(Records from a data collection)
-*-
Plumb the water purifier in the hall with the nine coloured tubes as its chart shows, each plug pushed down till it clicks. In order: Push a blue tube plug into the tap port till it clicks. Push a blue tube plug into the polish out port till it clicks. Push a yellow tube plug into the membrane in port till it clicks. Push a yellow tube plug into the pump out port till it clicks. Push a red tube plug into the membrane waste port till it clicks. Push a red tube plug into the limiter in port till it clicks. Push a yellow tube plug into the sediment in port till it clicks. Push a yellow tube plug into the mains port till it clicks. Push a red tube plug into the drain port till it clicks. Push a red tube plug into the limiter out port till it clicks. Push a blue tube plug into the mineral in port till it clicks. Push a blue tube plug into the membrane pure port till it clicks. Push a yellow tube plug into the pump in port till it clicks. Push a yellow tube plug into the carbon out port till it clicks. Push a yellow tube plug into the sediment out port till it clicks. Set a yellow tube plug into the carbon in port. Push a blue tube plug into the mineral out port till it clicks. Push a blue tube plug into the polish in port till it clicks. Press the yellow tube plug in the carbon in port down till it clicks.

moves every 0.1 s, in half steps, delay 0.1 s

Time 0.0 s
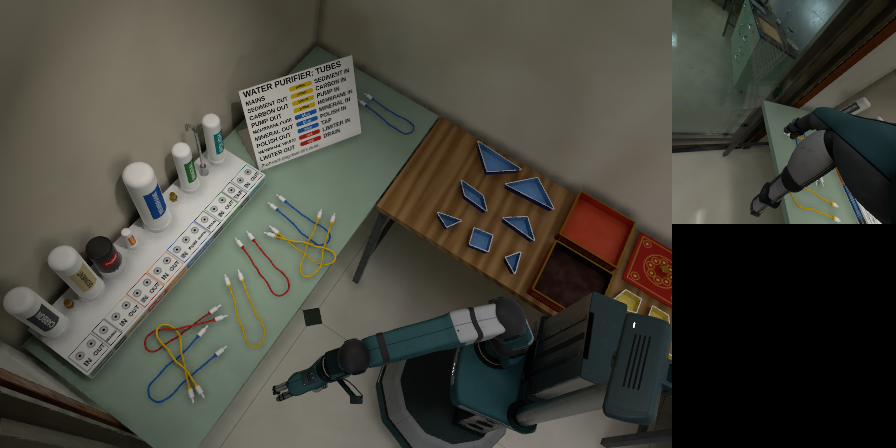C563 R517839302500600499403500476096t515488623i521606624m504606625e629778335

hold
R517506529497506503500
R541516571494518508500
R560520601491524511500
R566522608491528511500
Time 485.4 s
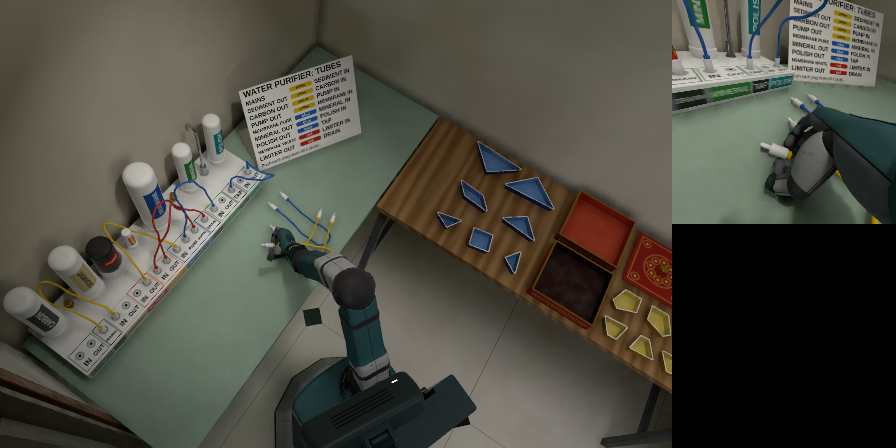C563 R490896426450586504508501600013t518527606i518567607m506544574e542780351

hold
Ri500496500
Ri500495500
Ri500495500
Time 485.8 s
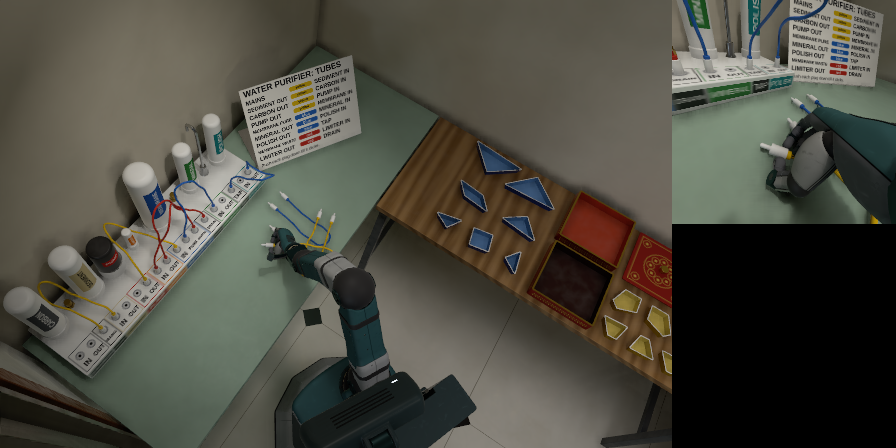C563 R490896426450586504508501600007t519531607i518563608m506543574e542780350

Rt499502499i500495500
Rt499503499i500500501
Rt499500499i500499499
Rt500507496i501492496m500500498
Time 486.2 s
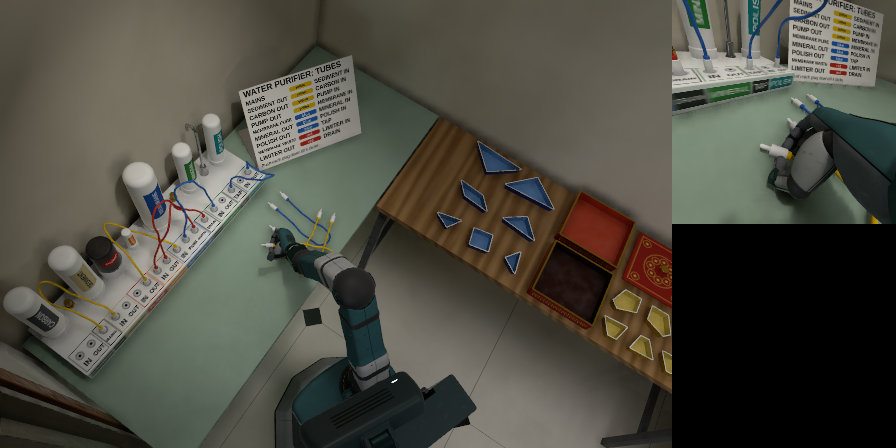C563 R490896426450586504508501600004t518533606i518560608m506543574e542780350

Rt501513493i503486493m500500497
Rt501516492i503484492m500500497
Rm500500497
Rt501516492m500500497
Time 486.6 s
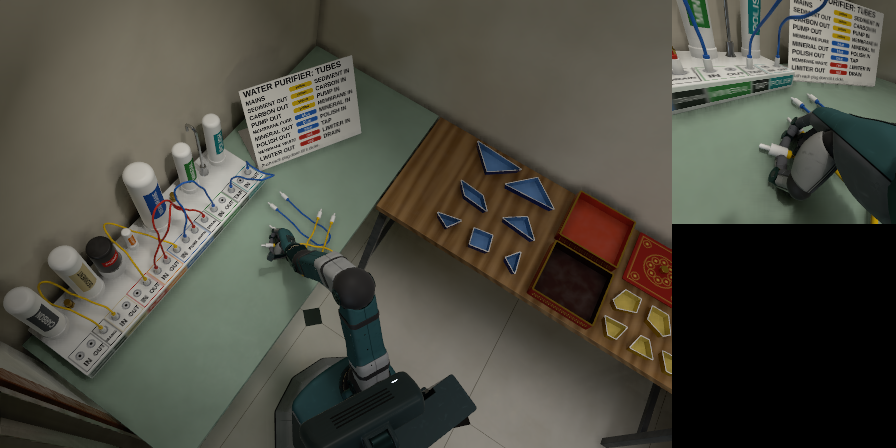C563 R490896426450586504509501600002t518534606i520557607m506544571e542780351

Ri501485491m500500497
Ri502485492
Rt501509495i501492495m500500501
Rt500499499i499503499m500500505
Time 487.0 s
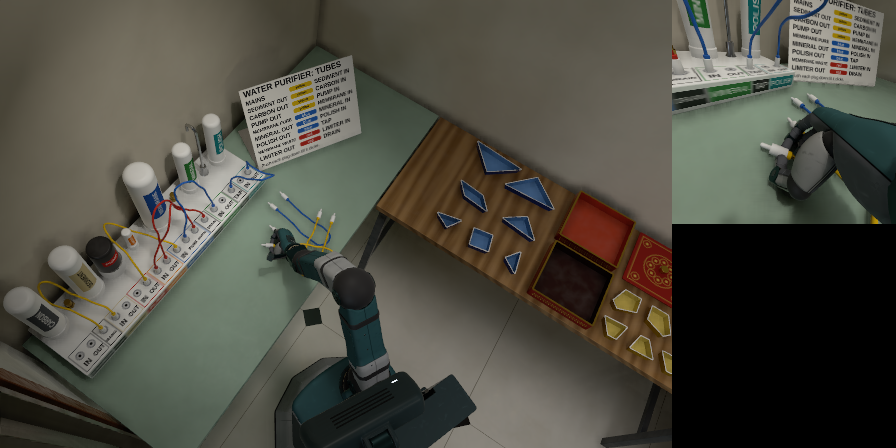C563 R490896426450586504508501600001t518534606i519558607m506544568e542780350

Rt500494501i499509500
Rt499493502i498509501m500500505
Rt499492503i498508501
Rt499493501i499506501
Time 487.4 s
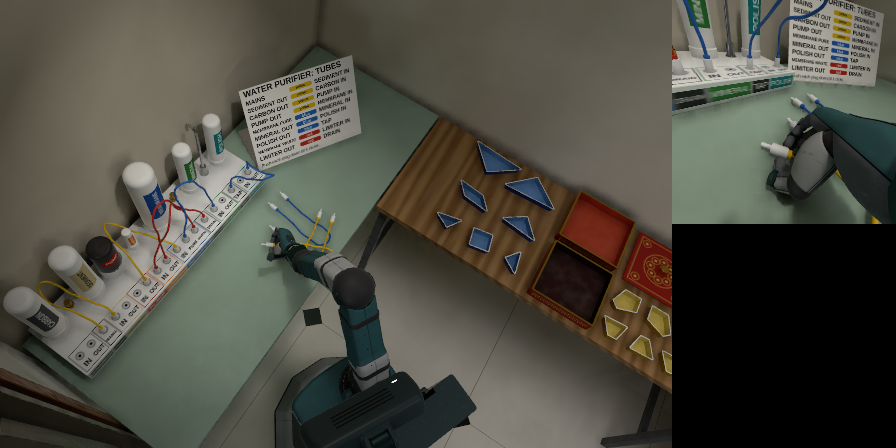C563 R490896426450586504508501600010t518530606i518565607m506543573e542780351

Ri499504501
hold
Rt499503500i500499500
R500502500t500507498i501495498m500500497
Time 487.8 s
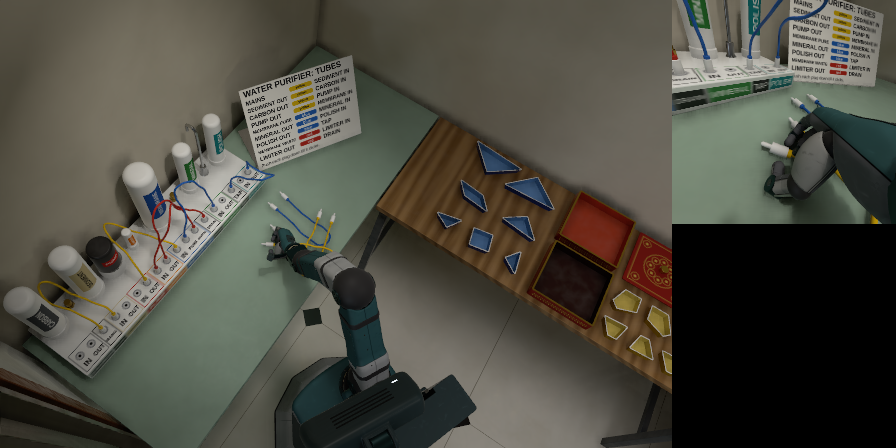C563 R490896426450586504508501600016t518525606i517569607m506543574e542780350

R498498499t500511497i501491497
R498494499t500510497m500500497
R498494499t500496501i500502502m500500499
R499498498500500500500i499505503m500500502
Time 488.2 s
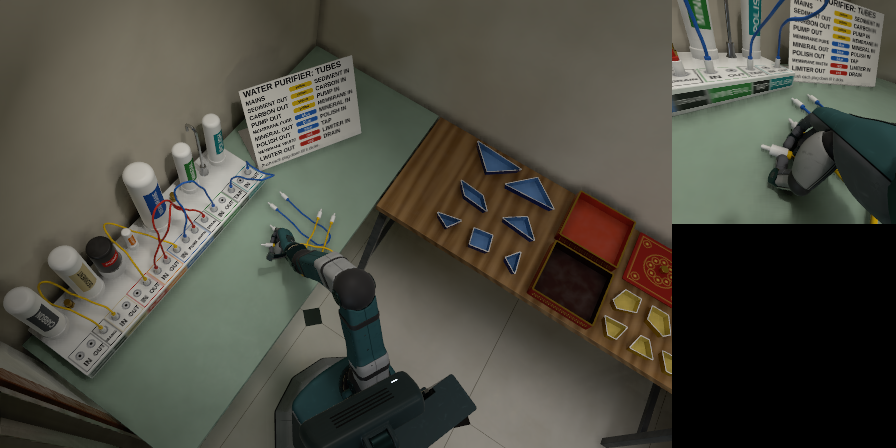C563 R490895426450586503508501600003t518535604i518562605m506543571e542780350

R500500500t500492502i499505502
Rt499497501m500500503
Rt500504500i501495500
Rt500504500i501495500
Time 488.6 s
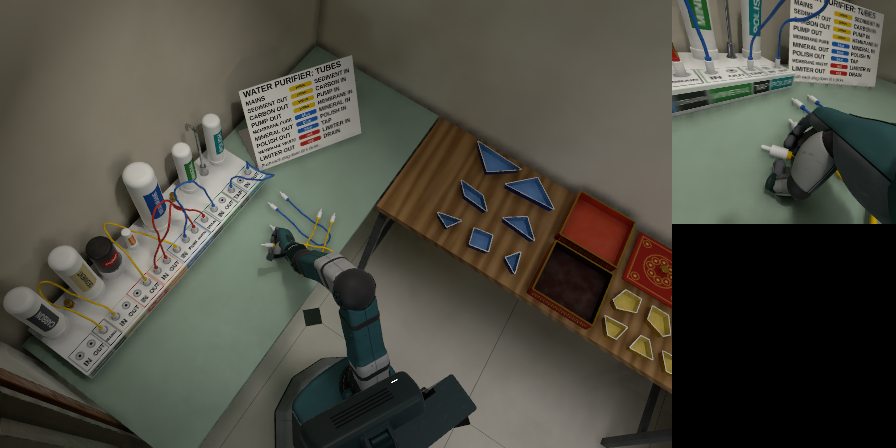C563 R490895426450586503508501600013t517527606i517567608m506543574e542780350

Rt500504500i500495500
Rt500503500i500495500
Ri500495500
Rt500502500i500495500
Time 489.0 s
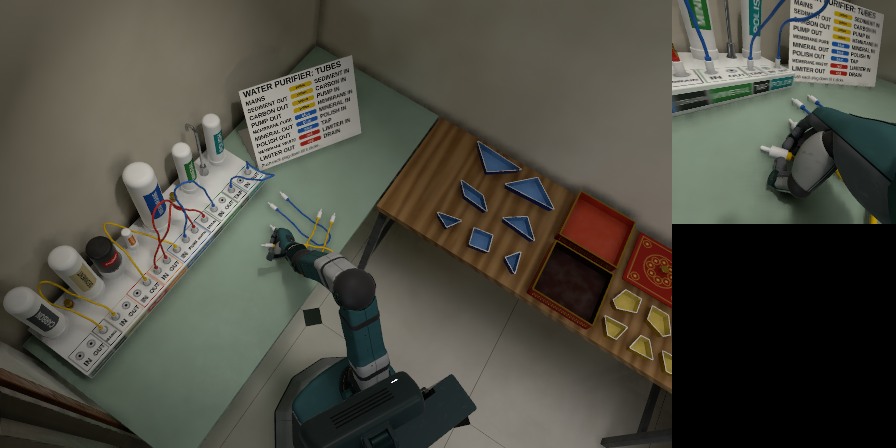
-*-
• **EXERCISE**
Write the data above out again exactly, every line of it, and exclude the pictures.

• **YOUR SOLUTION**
Plumb the water purifier in the hall with the nine coloured tubes as its chart shows, each plug pushed down till it clicks. In order: Push a blue tube plug into the tap port till it clicks. Push a blue tube plug into the polish out port till it clicks. Push a yellow tube plug into the membrane in port till it clicks. Push a yellow tube plug into the pump out port till it clicks. Push a red tube plug into the membrane waste port till it clicks. Push a red tube plug into the limiter in port till it clicks. Push a yellow tube plug into the sediment in port till it clicks. Push a yellow tube plug into the mains port till it clicks. Push a red tube plug into the drain port till it clicks. Push a red tube plug into the limiter out port till it clicks. Push a blue tube plug into the mineral in port till it clicks. Push a blue tube plug into the membrane pure port till it clicks. Push a yellow tube plug into the pump in port till it clicks. Push a yellow tube plug into the carbon out port till it clicks. Push a yellow tube plug into the sediment out port till it clicks. Set a yellow tube plug into the carbon in port. Push a blue tube plug into the mineral out port till it clicks. Push a blue tube plug into the polish in port till it clicks. Press the yellow tube plug in the carbon in port down till it clicks.

moves every 0.1 s, in half steps, delay 0.1 s

Time 0.0 s
C563 R517839302500600499403500476096t515488623i521606624m504606625e629778335

hold
R517506529497506503500
R541516571494518508500
R560520601491524511500
R566522608491528511500
Time 485.4 s
C563 R490896426450586504508501600013t518527606i518567607m506544574e542780351

hold
Ri500496500
Ri500495500
Ri500495500
Time 485.8 s
C563 R490896426450586504508501600007t519531607i518563608m506543574e542780350

Rt499502499i500495500
Rt499503499i500500501
Rt499500499i500499499
Rt500507496i501492496m500500498
Time 486.2 s
C563 R490896426450586504508501600004t518533606i518560608m506543574e542780350

Rt501513493i503486493m500500497
Rt501516492i503484492m500500497
Rm500500497
Rt501516492m500500497
Time 486.6 s
C563 R490896426450586504509501600002t518534606i520557607m506544571e542780351

Ri501485491m500500497
Ri502485492
Rt501509495i501492495m500500501
Rt500499499i499503499m500500505
Time 487.0 s
C563 R490896426450586504508501600001t518534606i519558607m506544568e542780350

Rt500494501i499509500
Rt499493502i498509501m500500505
Rt499492503i498508501
Rt499493501i499506501
Time 487.4 s
C563 R490896426450586504508501600010t518530606i518565607m506543573e542780351

Ri499504501
hold
Rt499503500i500499500
R500502500t500507498i501495498m500500497
Time 487.8 s
C563 R490896426450586504508501600016t518525606i517569607m506543574e542780350

R498498499t500511497i501491497
R498494499t500510497m500500497
R498494499t500496501i500502502m500500499
R499498498500500500500i499505503m500500502
Time 488.2 s
C563 R490895426450586503508501600003t518535604i518562605m506543571e542780350

R500500500t500492502i499505502
Rt499497501m500500503
Rt500504500i501495500
Rt500504500i501495500
Time 488.6 s
C563 R490895426450586503508501600013t517527606i517567608m506543574e542780350

Rt500504500i500495500
Rt500503500i500495500
Ri500495500
Rt500502500i500495500
Time 489.0 s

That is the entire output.